The GOP field: Too far to the right?

The danger for Republicans is that Rick Perry and Michele Bachmann will scare away moderate, independent voters in swing states.

The 2012 election “is the Republican Party’s to lose,” said Charlie Cook in The Atlantic. So why is the GOP trying to blow it? President Obama’s approval ratings have dipped below a dismal 40 percent, and with the economy in tatters, he looks very beatable in 2012. But presidential elections are decided by moderate, independent voters in swing states—and the GOP seems hell-bent on scaring them away with a “far-right” nominee. Texas Gov. Rick Perry certainly meets that definition, said Bill Schneider in Politico.com. Perry, who quickly surged to the top of polls after his recent, splashy entry into the race, is an evangelical Christian who scoffs at the separation of church and state, calls evolution “a theory that’s out there,” and derides climate change as a hoax. The swaggering Perry brags of carrying a concealed gun, and has a “mean streak” that led him, last week, to call Fed Chairman Ben Bernanke a traitor who might get treated “pretty ugly” should he step foot in Texas. His rival for the party base’s affections is Rep. Michele Bachmann, another evangelical, who has contended that homosexuality is a form of “personal enslavement” and wants to abolish the Department of Education, the IRS, and the progressive tax code. With the party base feeling lukewarm about former Massachusetts Gov. Mitt Romney, “the Republican establishment is very nervous,” and begging other candidates to get into the race.

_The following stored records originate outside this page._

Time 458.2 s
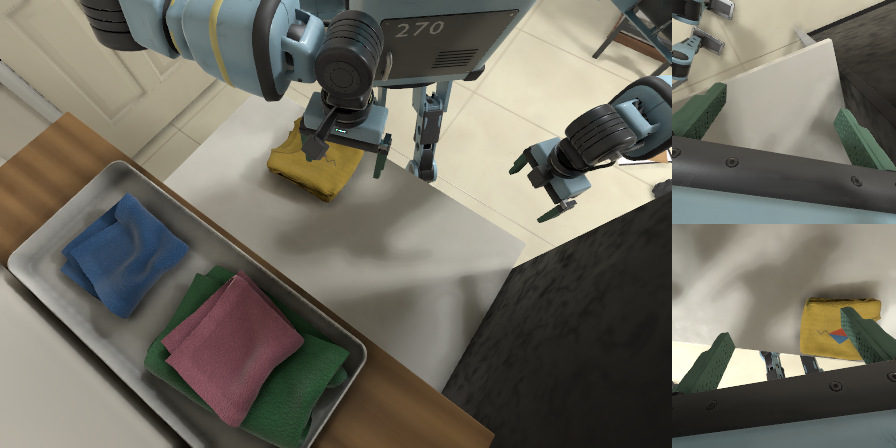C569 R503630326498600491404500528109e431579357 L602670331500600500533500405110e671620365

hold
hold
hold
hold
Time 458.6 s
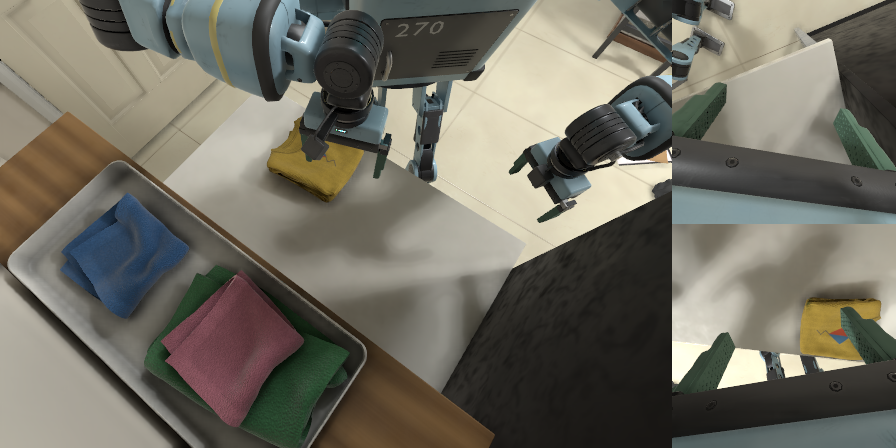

Republicans still have time to find an electable candidate, said Jennifer Rubin in WashingtonPost.com, and they’d better go outside the current field. Perry and Bachmann appeal to the party’s “energized Tea Party and social-conservative wings,” but conservatives need to remember that most American voters don’t think “like the right-wing blogosphere.”

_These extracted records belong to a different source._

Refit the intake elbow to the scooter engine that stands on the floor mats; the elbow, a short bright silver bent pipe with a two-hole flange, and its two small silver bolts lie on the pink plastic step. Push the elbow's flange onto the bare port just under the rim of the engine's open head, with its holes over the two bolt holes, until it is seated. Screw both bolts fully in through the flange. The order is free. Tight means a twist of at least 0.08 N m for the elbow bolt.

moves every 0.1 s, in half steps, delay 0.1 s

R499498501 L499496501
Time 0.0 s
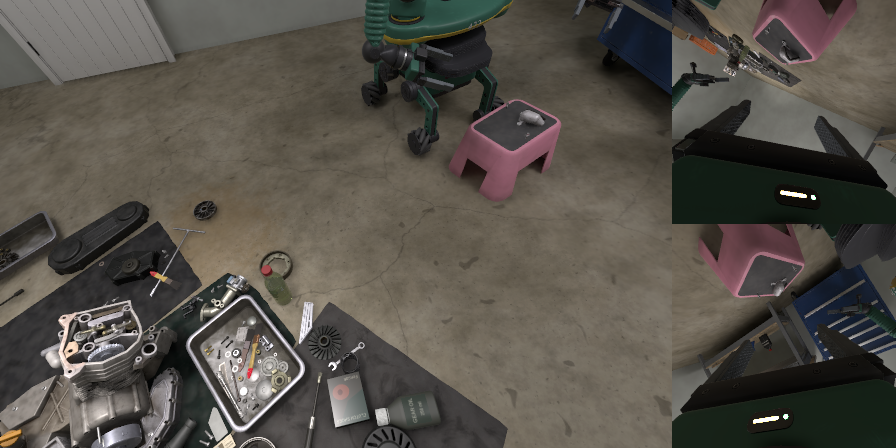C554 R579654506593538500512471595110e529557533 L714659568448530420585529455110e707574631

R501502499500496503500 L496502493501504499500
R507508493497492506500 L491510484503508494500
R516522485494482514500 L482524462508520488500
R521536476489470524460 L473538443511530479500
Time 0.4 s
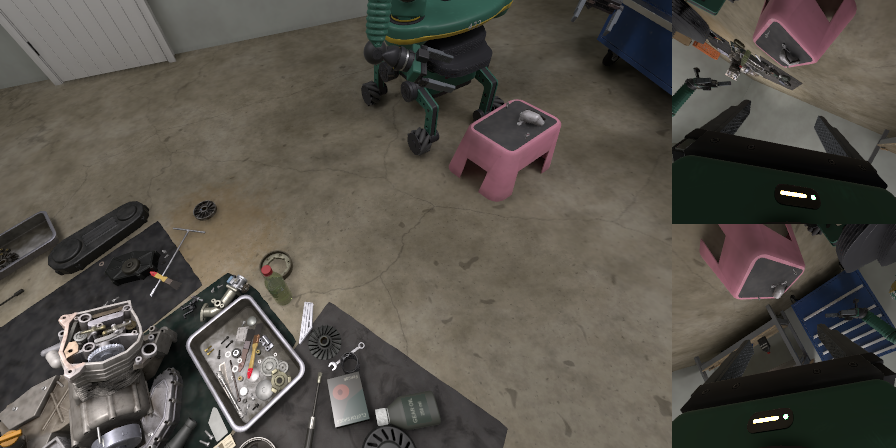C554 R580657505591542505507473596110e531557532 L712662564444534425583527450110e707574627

Reasonable Republicans do exist, said GOP pollster Mark McKinnon in TheDailyBeast.com. It was refreshing to see the eminently reasonable former Utah Gov. Jon Huntsman this week criticize his fellow candidates “for appealing to the fringes.” It isn’t too late for Chris Christie, Paul Ryan, Rudy Giuliani, or Jeb Bush to throw their hats in the ring. Gentlemen? “Your party needs you.”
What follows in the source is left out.